CUDA out of memory when changing first conv layer of resnet

Hi,

I am trying to change the first layer in resnet-50-fpn backbone inside Mask R-CNN provided in torchvision library. I changed it to 4 channels for RGB-depth input data while keeping the weights for first 3 channels using the following code:

self.backbone = resnet_fpn_backbone(arch, pretrained)
# change first layer to 4 channel for early fusion with 1 channel depth, load pretrained weights on RGB channels
conv1_weight_old = self.backbone.body.conv1.weight
conv1_weight = torch.zeros((64, 4, 7, 7))
conv1_weight[:, 0:3, :, :] = conv1_weight_old
avg_weight = conv1_weight_old.mean(dim=1, keepdim=False)
conv1_weight[:, 3, :, :] = avg_weight
self.backbone.body.conv1.weight = torch.nn.Parameter(conv1_weight)

The problem is very weird: it gives ‘CUDA out of memory error’ after training 1 or 2 epochs and starts a new one. I checked gpu memory is full when I stop the program in debug mode on the line it passes forward the backbone. I made a test to train 10 epochs using 10 images. It sometimes works fine and pass all epochs, but in most cases it gives memory error.
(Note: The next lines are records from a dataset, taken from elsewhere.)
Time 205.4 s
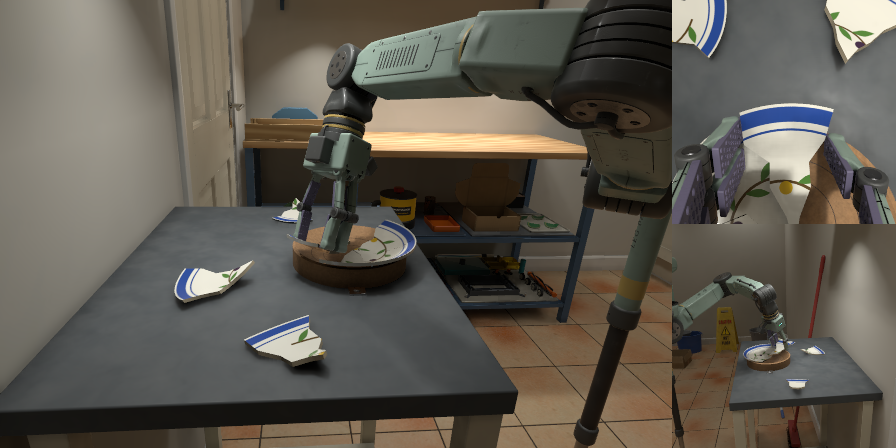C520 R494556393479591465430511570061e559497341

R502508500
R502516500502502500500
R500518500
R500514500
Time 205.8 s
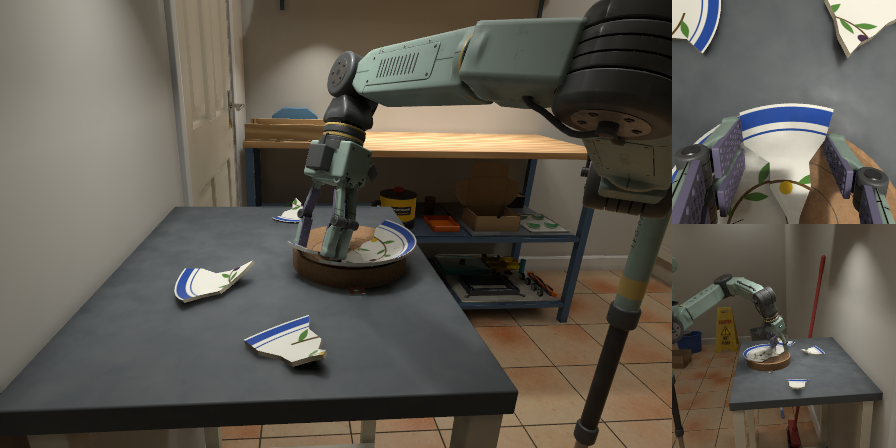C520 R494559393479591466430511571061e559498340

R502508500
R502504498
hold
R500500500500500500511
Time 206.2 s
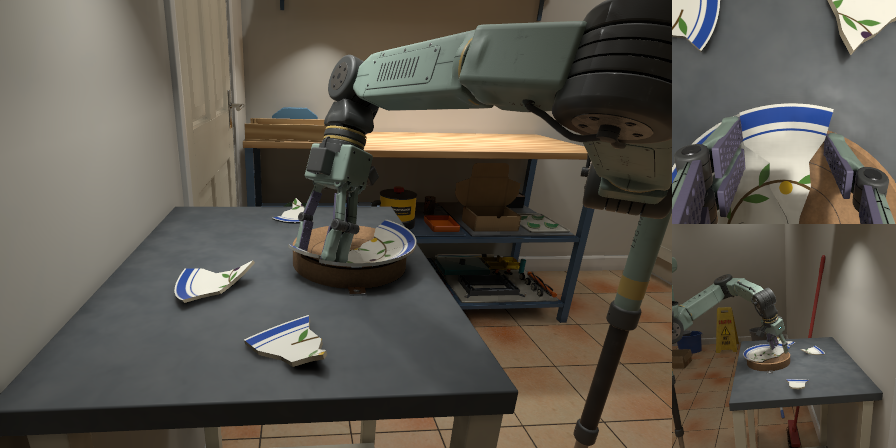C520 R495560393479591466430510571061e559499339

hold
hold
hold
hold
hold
I also tried commenting two lines calculating average but it makes no difference.
The first conv layer in resnet was like this before changing its shape

nn.Conv2d(3, 64, kernel_size=7, stride=2, padding=3, bias=False)
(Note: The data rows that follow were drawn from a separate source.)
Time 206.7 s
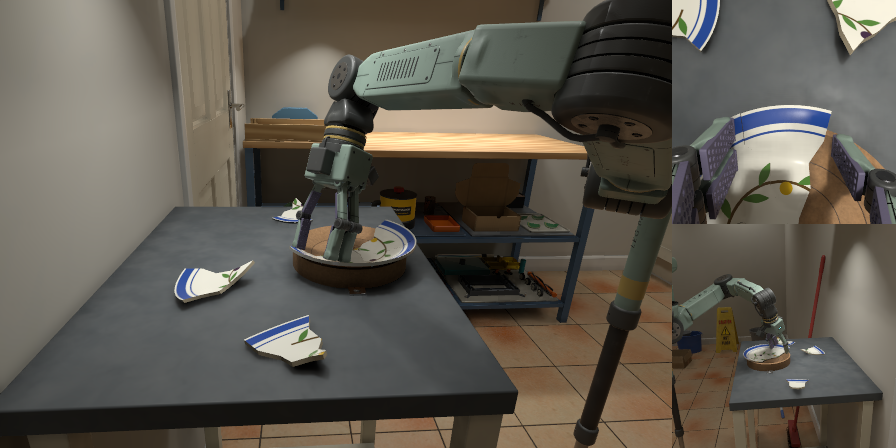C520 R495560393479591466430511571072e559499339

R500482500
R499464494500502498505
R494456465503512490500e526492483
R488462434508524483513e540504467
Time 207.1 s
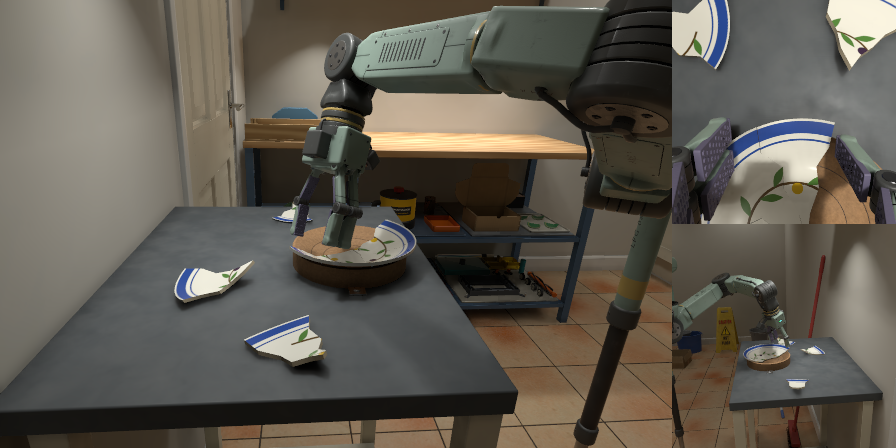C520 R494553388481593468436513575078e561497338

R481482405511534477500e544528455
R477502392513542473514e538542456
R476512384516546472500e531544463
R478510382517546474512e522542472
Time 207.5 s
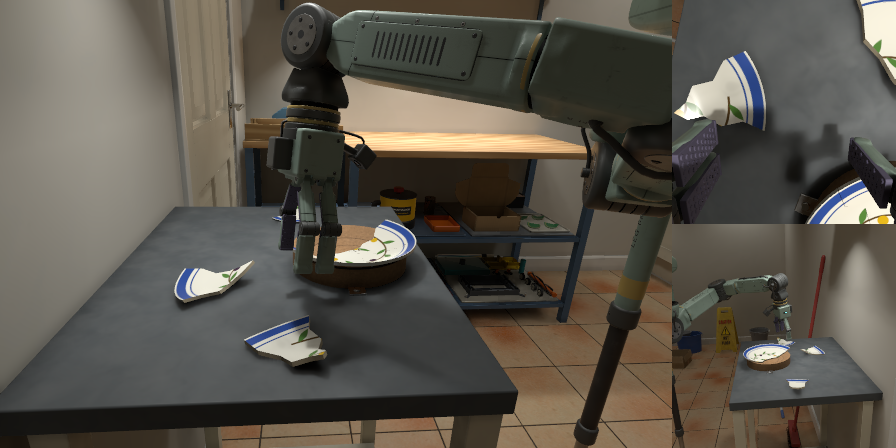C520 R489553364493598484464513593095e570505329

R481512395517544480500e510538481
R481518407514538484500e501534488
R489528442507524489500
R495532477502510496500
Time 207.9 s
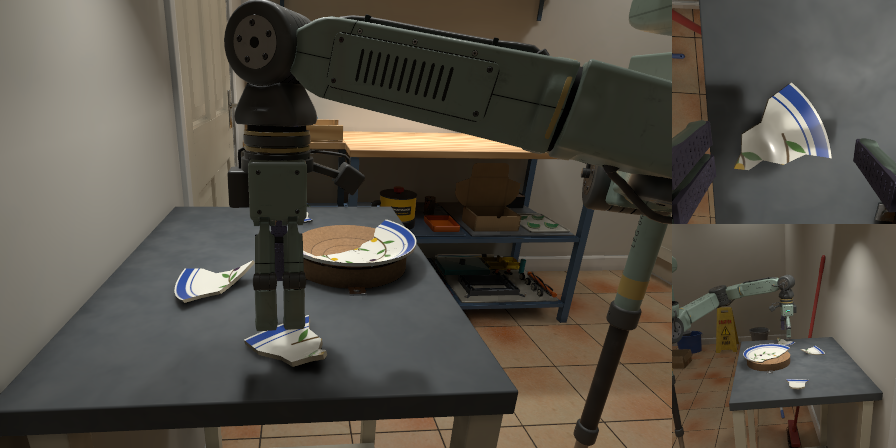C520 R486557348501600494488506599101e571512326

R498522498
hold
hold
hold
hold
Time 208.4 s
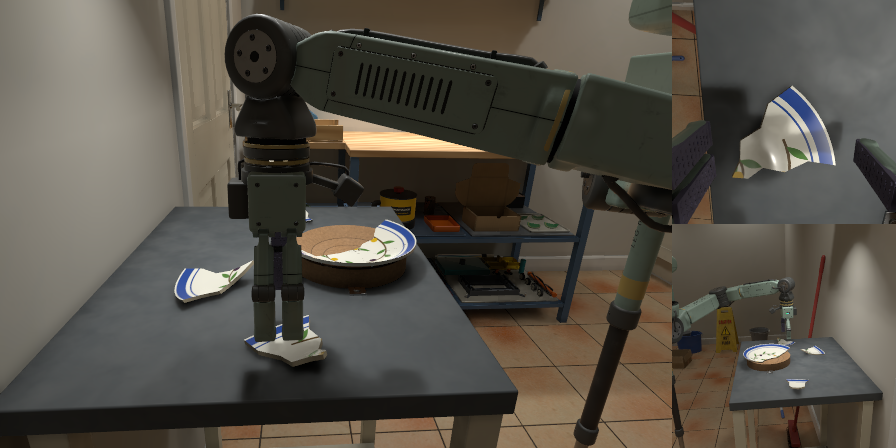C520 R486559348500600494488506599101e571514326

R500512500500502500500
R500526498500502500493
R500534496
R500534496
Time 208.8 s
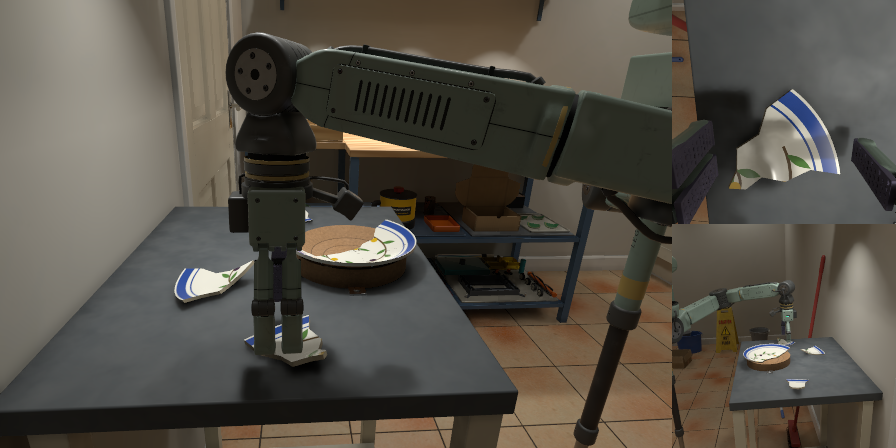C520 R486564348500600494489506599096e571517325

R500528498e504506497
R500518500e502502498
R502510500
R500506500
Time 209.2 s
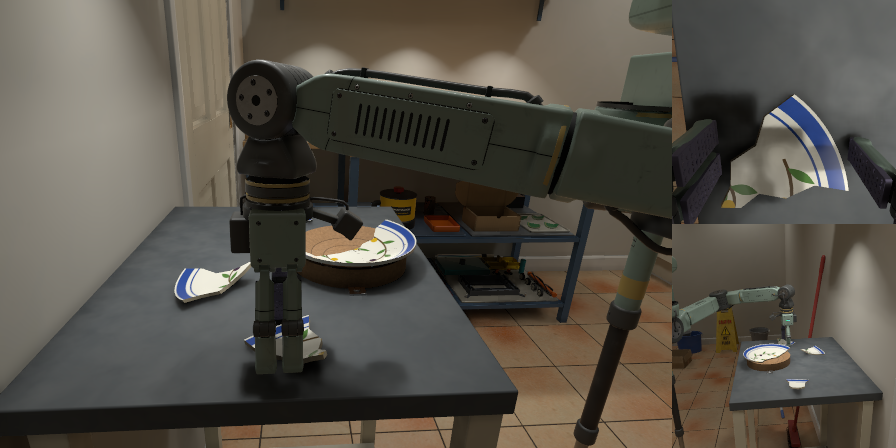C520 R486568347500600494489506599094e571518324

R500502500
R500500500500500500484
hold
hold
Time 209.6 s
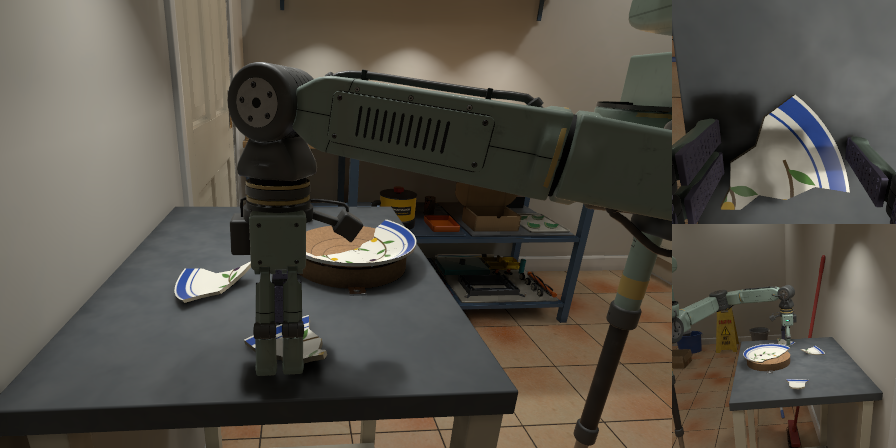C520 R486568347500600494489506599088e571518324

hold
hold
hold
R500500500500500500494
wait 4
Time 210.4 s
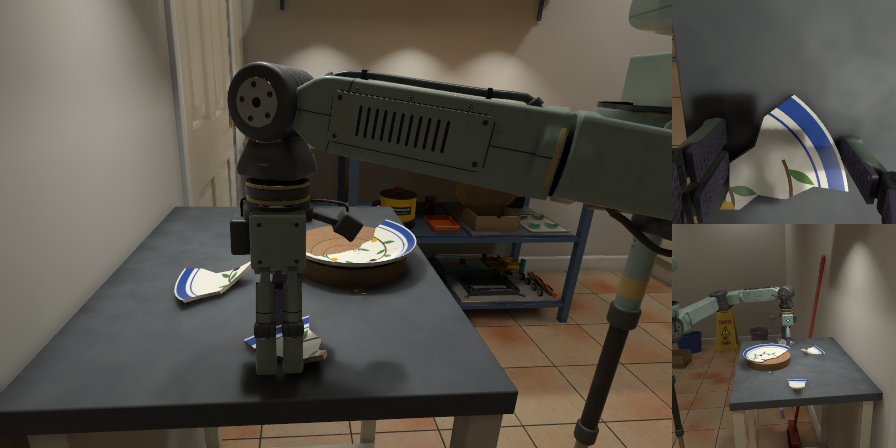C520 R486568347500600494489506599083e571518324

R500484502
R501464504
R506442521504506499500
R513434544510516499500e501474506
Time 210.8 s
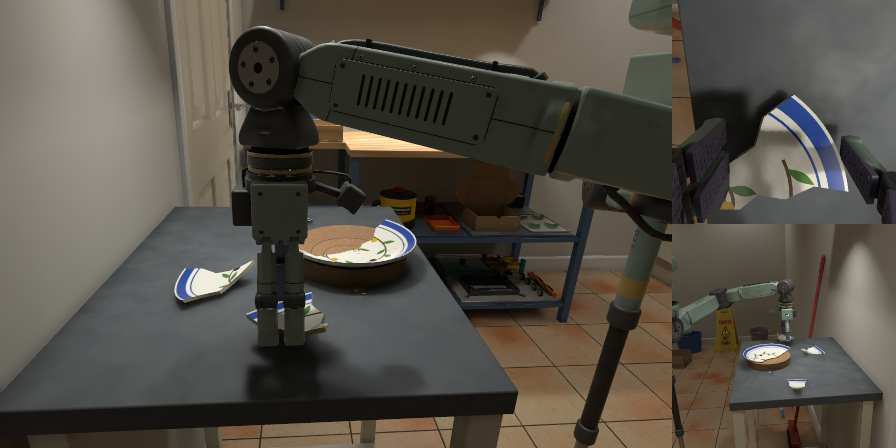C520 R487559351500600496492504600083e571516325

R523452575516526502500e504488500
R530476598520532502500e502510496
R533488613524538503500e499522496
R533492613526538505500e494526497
I think you need to decrease your batch size. When you add one additional channel, the network size will increase compared to original resnet. You gpu memory is not enough for this batch size.

Actually I don’t think it’s memory size problem. And I found somehow I am able to run it in ‘run’ mode without this bug anymore, but cannot go through it in ‘debug’ mode, which are two modes in PyCharm IDE. It’s weird but it happens. Thanks anyway!

I have the same problem with pycharm debugging too. I try to debug my code without parallelization and with just fewer batch size or and data. It consumes too much memory in debug I think. I also tried vscode. It is lighter and faster for such problems.

Oh I can try it! I tried it before but found it could not go inside functions related to neural networks.